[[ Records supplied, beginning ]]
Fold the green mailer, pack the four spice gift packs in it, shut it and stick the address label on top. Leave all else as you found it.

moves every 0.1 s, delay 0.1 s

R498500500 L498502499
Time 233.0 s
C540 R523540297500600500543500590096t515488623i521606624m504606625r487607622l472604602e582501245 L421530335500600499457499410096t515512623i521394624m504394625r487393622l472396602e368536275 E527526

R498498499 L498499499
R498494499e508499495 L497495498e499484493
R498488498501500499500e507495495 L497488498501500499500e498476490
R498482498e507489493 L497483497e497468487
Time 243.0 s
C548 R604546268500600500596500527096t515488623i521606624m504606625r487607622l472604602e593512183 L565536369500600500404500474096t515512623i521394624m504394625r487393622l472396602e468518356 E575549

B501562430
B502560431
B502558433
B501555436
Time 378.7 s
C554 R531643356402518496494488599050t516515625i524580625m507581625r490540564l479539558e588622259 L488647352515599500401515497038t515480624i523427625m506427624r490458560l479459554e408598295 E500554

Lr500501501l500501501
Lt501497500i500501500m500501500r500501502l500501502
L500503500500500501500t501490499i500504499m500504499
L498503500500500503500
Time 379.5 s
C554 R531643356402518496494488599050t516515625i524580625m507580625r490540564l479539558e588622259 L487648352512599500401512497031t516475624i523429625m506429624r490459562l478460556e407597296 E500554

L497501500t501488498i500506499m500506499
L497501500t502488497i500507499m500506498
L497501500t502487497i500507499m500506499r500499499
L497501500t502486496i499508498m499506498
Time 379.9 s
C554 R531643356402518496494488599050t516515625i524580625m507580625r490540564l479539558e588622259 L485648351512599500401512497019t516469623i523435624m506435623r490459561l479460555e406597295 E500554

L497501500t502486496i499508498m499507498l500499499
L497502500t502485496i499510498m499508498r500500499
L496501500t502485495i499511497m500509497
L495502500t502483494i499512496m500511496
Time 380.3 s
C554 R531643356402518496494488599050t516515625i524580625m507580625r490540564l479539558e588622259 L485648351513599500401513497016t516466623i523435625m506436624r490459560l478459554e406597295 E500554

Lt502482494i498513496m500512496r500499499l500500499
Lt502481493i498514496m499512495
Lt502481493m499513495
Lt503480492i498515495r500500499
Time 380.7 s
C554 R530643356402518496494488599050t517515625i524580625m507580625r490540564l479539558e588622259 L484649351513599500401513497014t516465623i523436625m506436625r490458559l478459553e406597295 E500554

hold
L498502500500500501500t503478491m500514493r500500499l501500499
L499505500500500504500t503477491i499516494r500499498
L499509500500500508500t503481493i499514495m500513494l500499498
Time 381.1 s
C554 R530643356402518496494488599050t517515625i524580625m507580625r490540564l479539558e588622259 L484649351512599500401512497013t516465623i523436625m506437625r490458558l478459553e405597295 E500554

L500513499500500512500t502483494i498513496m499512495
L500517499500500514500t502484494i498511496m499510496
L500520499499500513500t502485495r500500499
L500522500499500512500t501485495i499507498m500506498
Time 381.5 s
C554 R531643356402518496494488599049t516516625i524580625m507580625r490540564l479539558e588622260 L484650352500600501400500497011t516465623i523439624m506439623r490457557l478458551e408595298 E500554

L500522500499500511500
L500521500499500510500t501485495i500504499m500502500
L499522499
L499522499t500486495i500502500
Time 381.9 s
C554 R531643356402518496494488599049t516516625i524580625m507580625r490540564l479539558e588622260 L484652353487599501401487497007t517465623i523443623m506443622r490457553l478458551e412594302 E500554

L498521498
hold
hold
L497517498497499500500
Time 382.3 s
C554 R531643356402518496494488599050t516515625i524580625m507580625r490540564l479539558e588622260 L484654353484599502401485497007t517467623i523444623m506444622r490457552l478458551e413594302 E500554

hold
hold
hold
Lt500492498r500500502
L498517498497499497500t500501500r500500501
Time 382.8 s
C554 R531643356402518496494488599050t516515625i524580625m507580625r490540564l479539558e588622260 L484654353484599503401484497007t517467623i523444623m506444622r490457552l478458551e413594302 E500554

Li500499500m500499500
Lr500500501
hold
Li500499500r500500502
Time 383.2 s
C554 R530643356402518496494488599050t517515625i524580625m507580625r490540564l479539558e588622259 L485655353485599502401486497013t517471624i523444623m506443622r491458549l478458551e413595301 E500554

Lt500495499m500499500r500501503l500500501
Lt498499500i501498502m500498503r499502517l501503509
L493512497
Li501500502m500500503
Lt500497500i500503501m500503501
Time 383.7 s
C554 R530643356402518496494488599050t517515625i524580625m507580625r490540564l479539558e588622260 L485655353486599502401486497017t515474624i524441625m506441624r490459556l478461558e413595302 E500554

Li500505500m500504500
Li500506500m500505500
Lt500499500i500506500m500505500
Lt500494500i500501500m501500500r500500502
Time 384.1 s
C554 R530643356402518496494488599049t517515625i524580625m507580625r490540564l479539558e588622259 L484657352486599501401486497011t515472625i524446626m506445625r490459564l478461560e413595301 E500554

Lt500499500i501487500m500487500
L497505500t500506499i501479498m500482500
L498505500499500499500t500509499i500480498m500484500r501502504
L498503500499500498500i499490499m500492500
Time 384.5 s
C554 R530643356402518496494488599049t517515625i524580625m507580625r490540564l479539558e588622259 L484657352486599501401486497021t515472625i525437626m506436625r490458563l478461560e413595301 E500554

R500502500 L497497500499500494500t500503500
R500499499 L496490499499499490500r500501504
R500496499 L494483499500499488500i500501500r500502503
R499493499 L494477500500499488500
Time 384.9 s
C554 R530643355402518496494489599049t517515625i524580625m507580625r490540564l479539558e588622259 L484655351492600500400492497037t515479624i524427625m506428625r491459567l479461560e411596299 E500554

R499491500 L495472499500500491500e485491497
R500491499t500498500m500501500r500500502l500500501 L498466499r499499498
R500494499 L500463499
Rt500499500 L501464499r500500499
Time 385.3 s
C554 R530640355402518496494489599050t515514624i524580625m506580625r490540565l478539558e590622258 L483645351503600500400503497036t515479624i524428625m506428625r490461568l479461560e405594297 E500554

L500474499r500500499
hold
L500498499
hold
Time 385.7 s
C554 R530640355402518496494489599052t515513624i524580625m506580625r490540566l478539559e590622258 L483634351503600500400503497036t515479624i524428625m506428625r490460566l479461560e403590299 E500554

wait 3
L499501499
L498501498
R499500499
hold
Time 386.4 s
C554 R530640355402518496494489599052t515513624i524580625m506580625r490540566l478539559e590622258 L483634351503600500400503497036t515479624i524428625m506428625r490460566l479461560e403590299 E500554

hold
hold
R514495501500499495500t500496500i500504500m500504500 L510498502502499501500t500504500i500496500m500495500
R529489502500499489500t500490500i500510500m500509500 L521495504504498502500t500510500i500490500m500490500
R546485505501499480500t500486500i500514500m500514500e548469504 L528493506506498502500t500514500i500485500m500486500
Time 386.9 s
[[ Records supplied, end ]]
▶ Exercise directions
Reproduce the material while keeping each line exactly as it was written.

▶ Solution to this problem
Fold the green mailer, pack the four spice gift packs in it, shut it and stick the address label on top. Leave all else as you found it.

moves every 0.1 s, delay 0.1 s

R498500500 L498502499
Time 233.0 s
C540 R523540297500600500543500590096t515488623i521606624m504606625r487607622l472604602e582501245 L421530335500600499457499410096t515512623i521394624m504394625r487393622l472396602e368536275 E527526

R498498499 L498499499
R498494499e508499495 L497495498e499484493
R498488498501500499500e507495495 L497488498501500499500e498476490
R498482498e507489493 L497483497e497468487
Time 243.0 s
C548 R604546268500600500596500527096t515488623i521606624m504606625r487607622l472604602e593512183 L565536369500600500404500474096t515512623i521394624m504394625r487393622l472396602e468518356 E575549

B501562430
B502560431
B502558433
B501555436
Time 378.7 s
C554 R531643356402518496494488599050t516515625i524580625m507581625r490540564l479539558e588622259 L488647352515599500401515497038t515480624i523427625m506427624r490458560l479459554e408598295 E500554

Lr500501501l500501501
Lt501497500i500501500m500501500r500501502l500501502
L500503500500500501500t501490499i500504499m500504499
L498503500500500503500
Time 379.5 s
C554 R531643356402518496494488599050t516515625i524580625m507580625r490540564l479539558e588622259 L487648352512599500401512497031t516475624i523429625m506429624r490459562l478460556e407597296 E500554

L497501500t501488498i500506499m500506499
L497501500t502488497i500507499m500506498
L497501500t502487497i500507499m500506499r500499499
L497501500t502486496i499508498m499506498
Time 379.9 s
C554 R531643356402518496494488599050t516515625i524580625m507580625r490540564l479539558e588622259 L485648351512599500401512497019t516469623i523435624m506435623r490459561l479460555e406597295 E500554

L497501500t502486496i499508498m499507498l500499499
L497502500t502485496i499510498m499508498r500500499
L496501500t502485495i499511497m500509497
L495502500t502483494i499512496m500511496
Time 380.3 s
C554 R531643356402518496494488599050t516515625i524580625m507580625r490540564l479539558e588622259 L485648351513599500401513497016t516466623i523435625m506436624r490459560l478459554e406597295 E500554

Lt502482494i498513496m500512496r500499499l500500499
Lt502481493i498514496m499512495
Lt502481493m499513495
Lt503480492i498515495r500500499
Time 380.7 s
C554 R530643356402518496494488599050t517515625i524580625m507580625r490540564l479539558e588622259 L484649351513599500401513497014t516465623i523436625m506436625r490458559l478459553e406597295 E500554

hold
L498502500500500501500t503478491m500514493r500500499l501500499
L499505500500500504500t503477491i499516494r500499498
L499509500500500508500t503481493i499514495m500513494l500499498
Time 381.1 s
C554 R530643356402518496494488599050t517515625i524580625m507580625r490540564l479539558e588622259 L484649351512599500401512497013t516465623i523436625m506437625r490458558l478459553e405597295 E500554

L500513499500500512500t502483494i498513496m499512495
L500517499500500514500t502484494i498511496m499510496
L500520499499500513500t502485495r500500499
L500522500499500512500t501485495i499507498m500506498
Time 381.5 s
C554 R531643356402518496494488599049t516516625i524580625m507580625r490540564l479539558e588622260 L484650352500600501400500497011t516465623i523439624m506439623r490457557l478458551e408595298 E500554

L500522500499500511500
L500521500499500510500t501485495i500504499m500502500
L499522499
L499522499t500486495i500502500
Time 381.9 s
C554 R531643356402518496494488599049t516516625i524580625m507580625r490540564l479539558e588622260 L484652353487599501401487497007t517465623i523443623m506443622r490457553l478458551e412594302 E500554

L498521498
hold
hold
L497517498497499500500
Time 382.3 s
C554 R531643356402518496494488599050t516515625i524580625m507580625r490540564l479539558e588622260 L484654353484599502401485497007t517467623i523444623m506444622r490457552l478458551e413594302 E500554

hold
hold
hold
Lt500492498r500500502
L498517498497499497500t500501500r500500501
Time 382.8 s
C554 R531643356402518496494488599050t516515625i524580625m507580625r490540564l479539558e588622260 L484654353484599503401484497007t517467623i523444623m506444622r490457552l478458551e413594302 E500554

Li500499500m500499500
Lr500500501
hold
Li500499500r500500502
Time 383.2 s
C554 R530643356402518496494488599050t517515625i524580625m507580625r490540564l479539558e588622259 L485655353485599502401486497013t517471624i523444623m506443622r491458549l478458551e413595301 E500554

Lt500495499m500499500r500501503l500500501
Lt498499500i501498502m500498503r499502517l501503509
L493512497
Li501500502m500500503
Lt500497500i500503501m500503501
Time 383.7 s
C554 R530643356402518496494488599050t517515625i524580625m507580625r490540564l479539558e588622260 L485655353486599502401486497017t515474624i524441625m506441624r490459556l478461558e413595302 E500554

Li500505500m500504500
Li500506500m500505500
Lt500499500i500506500m500505500
Lt500494500i500501500m501500500r500500502
Time 384.1 s
C554 R530643356402518496494488599049t517515625i524580625m507580625r490540564l479539558e588622259 L484657352486599501401486497011t515472625i524446626m506445625r490459564l478461560e413595301 E500554

Lt500499500i501487500m500487500
L497505500t500506499i501479498m500482500
L498505500499500499500t500509499i500480498m500484500r501502504
L498503500499500498500i499490499m500492500
Time 384.5 s
C554 R530643356402518496494488599049t517515625i524580625m507580625r490540564l479539558e588622259 L484657352486599501401486497021t515472625i525437626m506436625r490458563l478461560e413595301 E500554

R500502500 L497497500499500494500t500503500
R500499499 L496490499499499490500r500501504
R500496499 L494483499500499488500i500501500r500502503
R499493499 L494477500500499488500
Time 384.9 s
C554 R530643355402518496494489599049t517515625i524580625m507580625r490540564l479539558e588622259 L484655351492600500400492497037t515479624i524427625m506428625r491459567l479461560e411596299 E500554

R499491500 L495472499500500491500e485491497
R500491499t500498500m500501500r500500502l500500501 L498466499r499499498
R500494499 L500463499
Rt500499500 L501464499r500500499
Time 385.3 s
C554 R530640355402518496494489599050t515514624i524580625m506580625r490540565l478539558e590622258 L483645351503600500400503497036t515479624i524428625m506428625r490461568l479461560e405594297 E500554

L500474499r500500499
hold
L500498499
hold
Time 385.7 s
C554 R530640355402518496494489599052t515513624i524580625m506580625r490540566l478539559e590622258 L483634351503600500400503497036t515479624i524428625m506428625r490460566l479461560e403590299 E500554

wait 3
L499501499
L498501498
R499500499
hold
Time 386.4 s
C554 R530640355402518496494489599052t515513624i524580625m506580625r490540566l478539559e590622258 L483634351503600500400503497036t515479624i524428625m506428625r490460566l479461560e403590299 E500554

hold
hold
R514495501500499495500t500496500i500504500m500504500 L510498502502499501500t500504500i500496500m500495500
R529489502500499489500t500490500i500510500m500509500 L521495504504498502500t500510500i500490500m500490500
R546485505501499480500t500486500i500514500m500514500e548469504 L528493506506498502500t500514500i500485500m500486500
Time 386.9 s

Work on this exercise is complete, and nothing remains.